Com efeito, os documentos indispensáveis à propositura da ação, e que devem ser instruídos com a inicial, são aqueles que comprovam a ocorrência da causa de pedir (documentos fundamentais) e, em casos específicos, os que a própria lei exige como da substância do ato que está sendo levado à apreciação (documentos substanciais)1.
Sucede que, ao contrário do que decidiu o magistrado a quo, tenho que o extrato bancário da agência/banco onde a autora/recorrente recebe seu benefício previdenciário mensalmente não é documento indispensável ao da ação ajuizada pela autora.

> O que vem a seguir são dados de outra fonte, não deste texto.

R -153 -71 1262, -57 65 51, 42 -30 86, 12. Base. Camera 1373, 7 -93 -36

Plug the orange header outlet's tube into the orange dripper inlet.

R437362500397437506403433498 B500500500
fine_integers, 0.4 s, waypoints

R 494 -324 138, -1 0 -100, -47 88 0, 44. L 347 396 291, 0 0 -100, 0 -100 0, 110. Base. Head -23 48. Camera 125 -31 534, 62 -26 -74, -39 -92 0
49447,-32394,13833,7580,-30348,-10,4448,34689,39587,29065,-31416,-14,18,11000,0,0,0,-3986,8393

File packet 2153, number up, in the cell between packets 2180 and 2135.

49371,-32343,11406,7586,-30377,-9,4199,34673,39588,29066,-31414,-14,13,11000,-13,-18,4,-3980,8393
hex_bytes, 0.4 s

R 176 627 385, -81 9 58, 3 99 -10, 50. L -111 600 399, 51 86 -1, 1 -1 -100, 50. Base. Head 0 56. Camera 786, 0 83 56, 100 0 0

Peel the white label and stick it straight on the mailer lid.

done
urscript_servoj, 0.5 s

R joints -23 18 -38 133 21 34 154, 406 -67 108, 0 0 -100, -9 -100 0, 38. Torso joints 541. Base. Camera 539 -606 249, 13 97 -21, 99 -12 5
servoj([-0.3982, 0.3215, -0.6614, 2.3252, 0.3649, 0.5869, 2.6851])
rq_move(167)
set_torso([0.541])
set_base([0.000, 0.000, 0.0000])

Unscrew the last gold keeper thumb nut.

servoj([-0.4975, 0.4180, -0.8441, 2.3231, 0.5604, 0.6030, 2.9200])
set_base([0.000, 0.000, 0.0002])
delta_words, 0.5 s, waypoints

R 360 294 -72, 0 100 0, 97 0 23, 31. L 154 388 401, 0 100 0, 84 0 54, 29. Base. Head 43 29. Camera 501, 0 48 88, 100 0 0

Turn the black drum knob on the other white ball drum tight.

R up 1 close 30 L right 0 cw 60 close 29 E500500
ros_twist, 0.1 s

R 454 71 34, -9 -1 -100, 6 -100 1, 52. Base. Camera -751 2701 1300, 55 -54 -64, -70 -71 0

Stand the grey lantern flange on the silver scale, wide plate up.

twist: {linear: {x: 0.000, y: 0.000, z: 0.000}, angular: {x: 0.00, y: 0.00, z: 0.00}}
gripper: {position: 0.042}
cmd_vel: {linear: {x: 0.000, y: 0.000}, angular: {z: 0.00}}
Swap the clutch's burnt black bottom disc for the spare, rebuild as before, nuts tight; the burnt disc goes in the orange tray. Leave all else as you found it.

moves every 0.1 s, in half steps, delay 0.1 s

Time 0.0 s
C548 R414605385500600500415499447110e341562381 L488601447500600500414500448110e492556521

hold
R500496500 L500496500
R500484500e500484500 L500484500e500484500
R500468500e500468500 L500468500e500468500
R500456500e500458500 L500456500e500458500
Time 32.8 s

Em verdade, tal documento só será relevante quando do exame do mérito da ação, de sorte que o mais razoável é permitir o processamento da lide e assegurar às partes a oportunidade de produzir a prova durante a instrução, a qual, se for deficiente, poderá inclusive acarretar a improcedência do pedido, mas não a extinção prematura da ação por ausência de documento essencial à propositura da ação. É esse o entendimento jurisprudencial:
EMENTA: DIREITO CIVIL. APELAÇÃO CÍVEL. AÇÃO DECLARATÓRIA DE NULIDADE/INEXISTÊNCIA DE RELAÇÃO CONTRATUAL C/C INDENIZAÇÃO. EMPRÉSTIMO CONSIGNADO. SENTENÇA QUE EXTINGUIU O PROCESSO SEM RESOLUÇÃO DE MÉRITO. NÃO ATENDIMENTO À EMENDA À INICIAL PARA JUNTADA DE EXTRATOS DE CONTA BANCÁRIA DA AUTORA. AUSÊNCIA DE DOCUMENTOS INDISPENSÁVEIS À PROPOSITURA DA AÇÃO. INOCORRÊNCIA. PETIÇÃO INICIAL QUE ATENDEU AOS REQUISITOS PREVISTOS NO ART. 319 E 320DO CPC/15. NECESSIDADE DE INSTRUÇÃO PROCESSUAL. PREVALÊNCIA DOS PRINCÍPIOS DO DEVIDO PROCESSO LEGAL E DA PRIMAZIA DO JULGAMENTO DE MÉRITO. SENTENÇA ANULADA. RECURSO CONHECIDO E PROVIDO.

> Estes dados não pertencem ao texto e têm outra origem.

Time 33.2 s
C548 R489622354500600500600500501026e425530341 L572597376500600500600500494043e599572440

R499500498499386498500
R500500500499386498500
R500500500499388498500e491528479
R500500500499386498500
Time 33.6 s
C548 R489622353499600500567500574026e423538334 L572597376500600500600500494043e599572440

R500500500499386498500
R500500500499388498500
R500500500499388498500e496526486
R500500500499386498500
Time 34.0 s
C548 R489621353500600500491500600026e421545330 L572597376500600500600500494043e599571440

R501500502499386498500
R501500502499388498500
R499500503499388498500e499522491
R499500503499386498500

1. A controvérsia cinge-se à possibilidade ou não de indeferimento liminar da petição inicial, em virtude da não juntada pela parte autora, no prazo fixado para emenda, dos extratos da conta bancária em que recebe sua aposentadoria relativos aos meses de maio a setembro de 2013, documentos esses indispensáveis, conforme entendimento do magistrado a quo, à propositura da ação.
2. Para o STJ, “Os documentos indispensáveis à propositura da ação, e que devem ser instruídos com a inicial, são aqueles que comprovam a ocorrência da causa de pedir (documentos fundamentais) e, em casos específicos, os que a própria lei exige como da substância do ato que está sendo levado à apreciação (documentos substanciais).” (AgRg no AgRg no REsp 1513217/CE, Rel. Ministro MAURO CAMPBELL MARQUES, SEGUNDA TURMA, julgado em 27/10/2015, Dje 05/11/2015).

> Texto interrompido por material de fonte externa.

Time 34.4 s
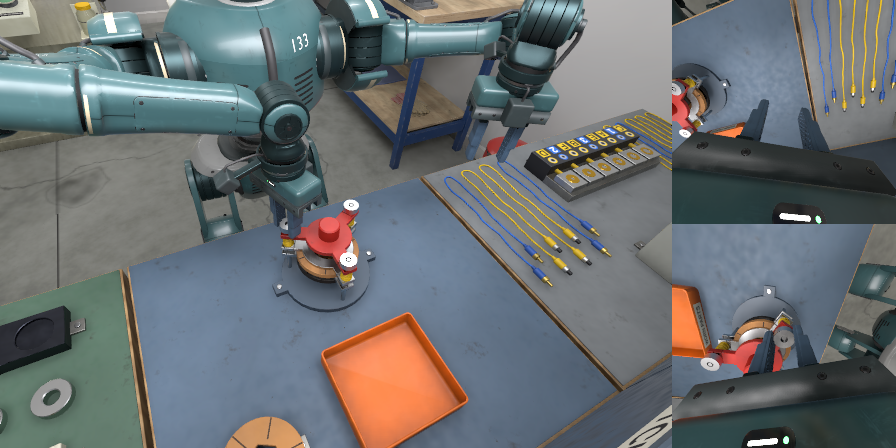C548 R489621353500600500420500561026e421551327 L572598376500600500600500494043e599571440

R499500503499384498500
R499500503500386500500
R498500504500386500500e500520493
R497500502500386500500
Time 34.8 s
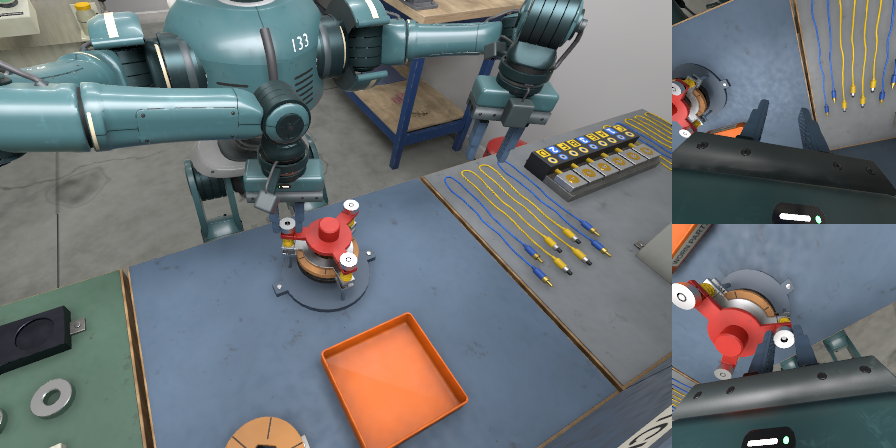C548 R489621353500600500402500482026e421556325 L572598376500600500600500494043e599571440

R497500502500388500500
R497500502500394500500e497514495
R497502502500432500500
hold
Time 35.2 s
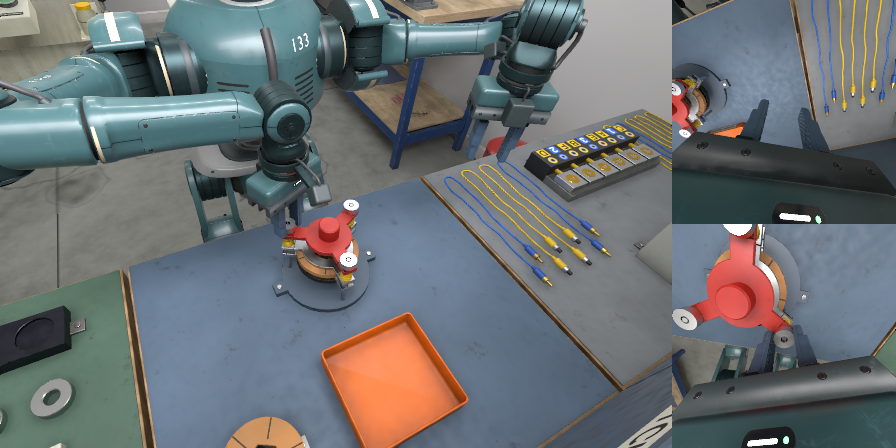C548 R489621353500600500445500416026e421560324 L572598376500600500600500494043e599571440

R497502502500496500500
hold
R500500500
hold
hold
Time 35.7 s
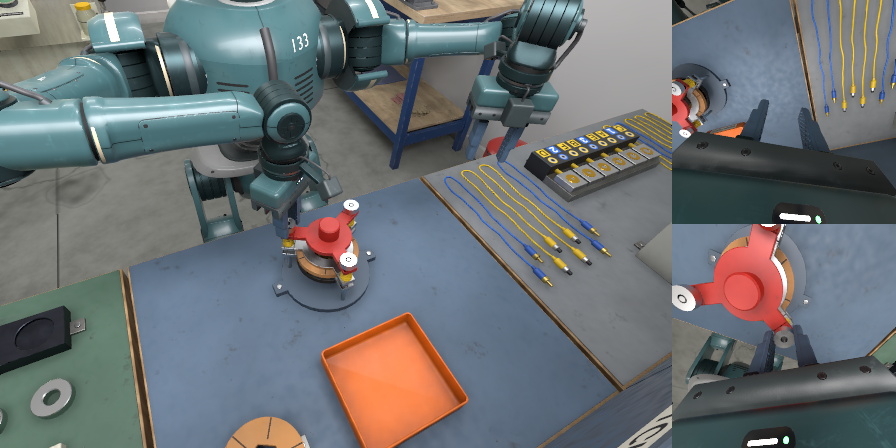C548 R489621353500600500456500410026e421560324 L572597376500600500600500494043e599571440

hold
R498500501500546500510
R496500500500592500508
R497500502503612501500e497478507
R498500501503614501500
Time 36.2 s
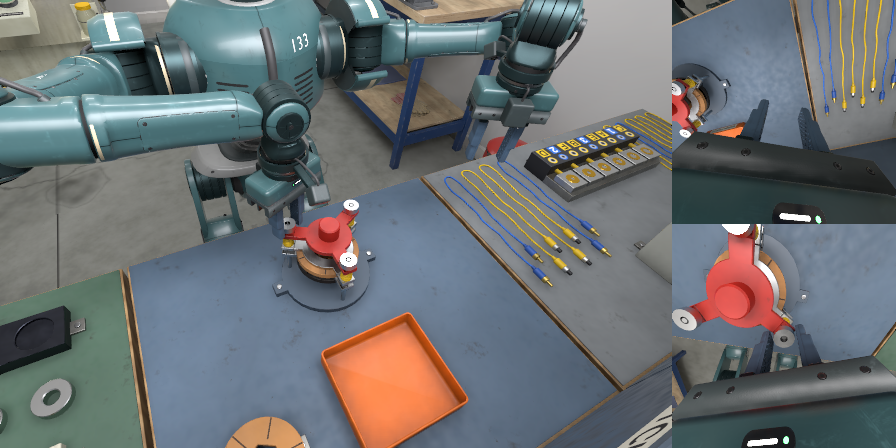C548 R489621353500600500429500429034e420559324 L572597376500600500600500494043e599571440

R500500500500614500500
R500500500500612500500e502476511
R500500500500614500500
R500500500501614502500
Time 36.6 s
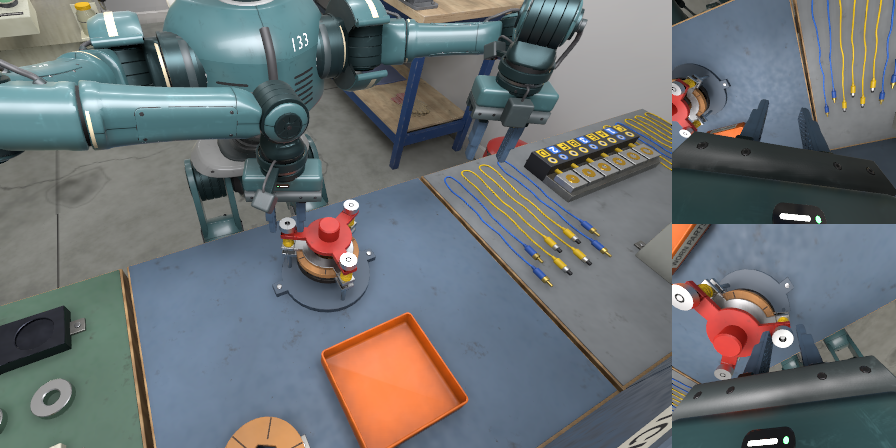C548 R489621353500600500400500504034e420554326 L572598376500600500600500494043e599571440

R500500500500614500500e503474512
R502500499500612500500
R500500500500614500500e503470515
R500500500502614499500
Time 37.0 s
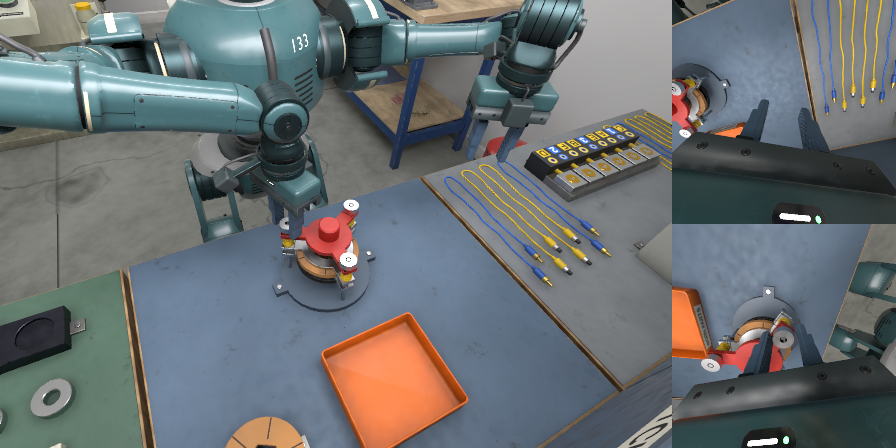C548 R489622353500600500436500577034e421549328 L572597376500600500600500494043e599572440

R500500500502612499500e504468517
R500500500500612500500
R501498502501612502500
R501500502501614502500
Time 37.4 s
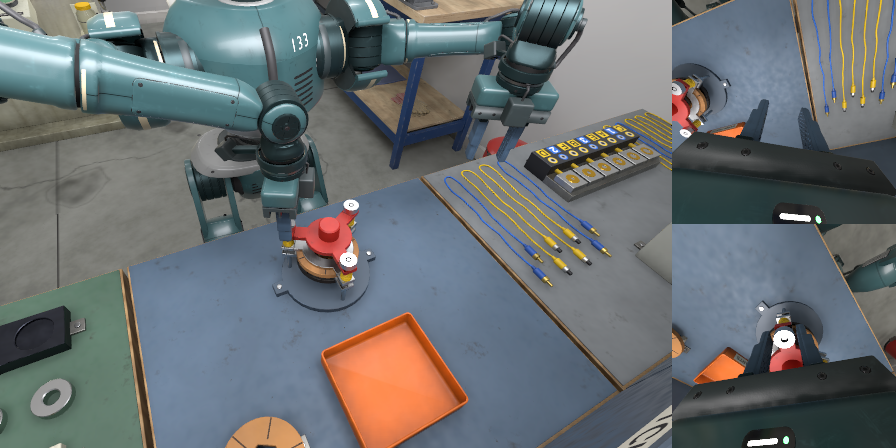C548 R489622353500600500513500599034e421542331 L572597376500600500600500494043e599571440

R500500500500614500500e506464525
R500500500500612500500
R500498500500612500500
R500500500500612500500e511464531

3. Na hipótese, entende-se que os extratos de conta bancária onde são creditados os proventos de aposentadoria da autora, com objetivo de analisar a existência de repasse ou não de valores decorrentes de contrato de empréstimo consignado supostamente fraudado, não podem ser considerados como documentos indispensáveis à propositura da ação. Isso porque não se enquadra na idéia de imprescindibilidade para recebimento da exordial, por tais documentos se constituírem, na verdade, um meio de prova, cujo ônus poderá ser invertido em favor do consumidor, e não de condição de processabilidade da ação, sobretudo porque a entrega do valor emprestado ao mutuário pode ser realizada por outros meios ou em conta diversa daquela referida pelo magistrado a quo.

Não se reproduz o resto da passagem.